八八水災期滿五十週年,虛擬實境救難系統(Virtual Reality Rescue System,簡稱VRRS)正式啟用,張宗智打頭一個跑進縣立圖書館體驗。VRRS硬體設施總共配有三室,獨立面積六坪,單看外觀就像顆雪白方糖,內裡 八方牆面則是等距橫豎黑磁線,彷彿走入一枚千階魔術方塊。

張宗智在側室褪光所有衣物之後,上方開始噴灑電子水,淋上皮膚便包成厚度僅有0.01公分的純白膜衣,他雖然事先知道可以透氣,但真正感受的時候還是驚喜,現在的他像極一尊石膏雕像,就連指甲縫隙都一絲不茍地凝結,眨眼時雖然有些生澀,但不一會兒便完全無感。

著裝完畢後,閘門開啟,張宗智進入虛擬實境室,墨黑磁條織出一面比紙還薄的光牆,『請將右掌貼於光牆任一位置上,以完成使用者資料建檔。

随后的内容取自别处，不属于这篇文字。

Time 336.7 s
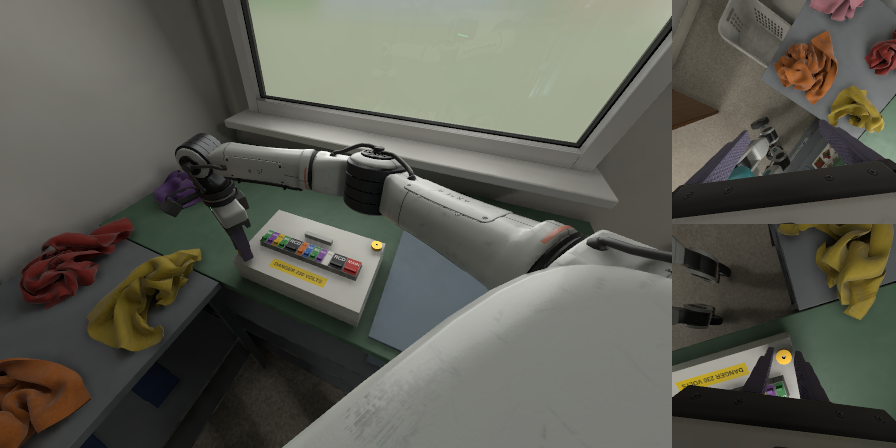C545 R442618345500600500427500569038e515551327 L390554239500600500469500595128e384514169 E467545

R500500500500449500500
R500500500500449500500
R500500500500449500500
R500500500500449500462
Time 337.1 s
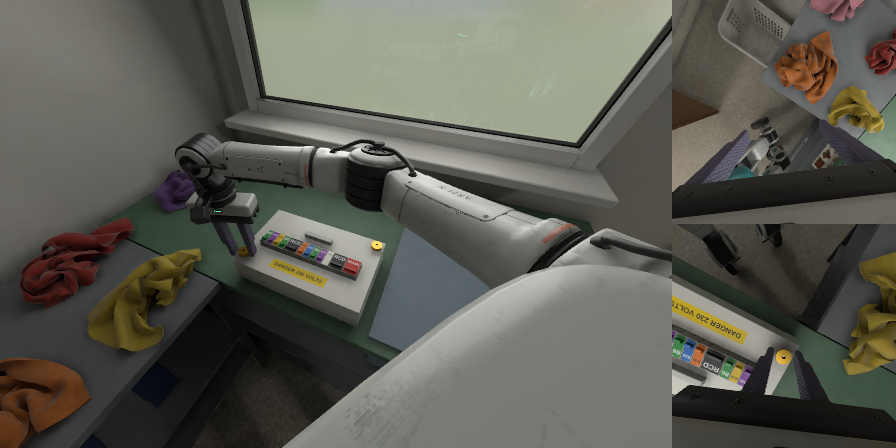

』VRRS管理指 示傳來,立體得像是站在張宗智背後說話;管理室確實位於張宗智身後,斗室白牆之後的監控房中,四面螢幕並排,從左到右分別是系統狀況、虛擬景象、方室全景 以及使用者體能資訊,一旦數據不合乎標準,使用者身體不堪負荷,即可馬上結束虛擬實境體驗。

張宗智伸出右掌,按上光牆時彷彿被靜電吸住,片刻後光牆消失,改由白磚釋出光幅,他先是感覺肩上背了重物,一眨眼,金崙溪翻滾肆虐,碩大雨豆炸在臉龐,張宗智發現自己全副救難裝備站在河床上,洶湧泥水簡直要淹沒他的小腿,於是他趕緊連退幾步,才沒被惡水給拉走。

管理員:『請勿驚慌,這是起始畫面。』

「謝謝,我沒有驚慌。」張宗智頂了回去。其實景色轉變不算突然,但是這份真實感遠比他想像中的還要強烈,就連雨滴從領口滑入後背的細膩冰涼都擬真得毛骨悚然。

『那麼以下是各級任務選單,請任意挑選進行體驗。』管理員說罷,張宗智看見大雨飄搖的天空浮出條列式選項,包括搶通便橋、溯溪、撤村、空援、挖尋遺體……等,分類又多又廣。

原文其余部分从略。